Can you run the following command line application on the PDF to verify
that the extracted text is correct
java org.pdfbox.ExtractText <pdf-file>
Ben
On Wed, 25 May 2005, Thomas X Hoban wrote:
>
>
> First, I am new to Lucene.
>
> Is there anyone out there who has had trouble getting hits when running
> phrase queries against an index that contains content from PDF files.

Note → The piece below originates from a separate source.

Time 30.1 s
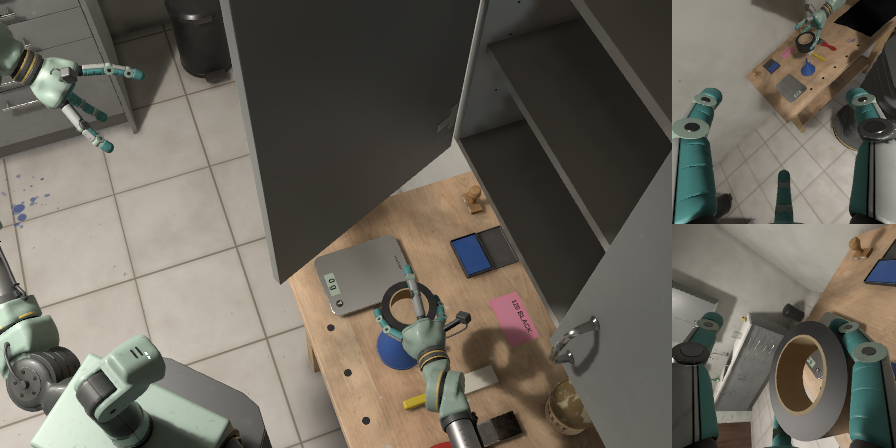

> For PDF documents, I create the document using
> LucenePDFDocument.getDocument(file) and then add it to the index. For
> non-pdf documents, I create the document using
> FileDocument.Document(file).
>
> For instance, I add documents with the following text:
>
> pdf1.pdf -- "Dave has good taste"
> pdf2.pdf -- "Tom has good taste"
> word1.doc -- "Liz has bad taste"
> word2.doc -- "Troy has bad taste"
>
> When I search content for the following strings:
>
> has good taste
> get expected results with hits on pdf1.doc, pdf2.doc, word1.doc
> and word2.doc
>
> "has good taste"
> get unexpected result: 0 hits
>
> "has bad taste"
> get expected results with hits on word1.doc and word2.doc
>
> It seems that searching for individual words work fine for both PDF and
> non-pdf files. However, searching on a phrase (enclosed in quotes)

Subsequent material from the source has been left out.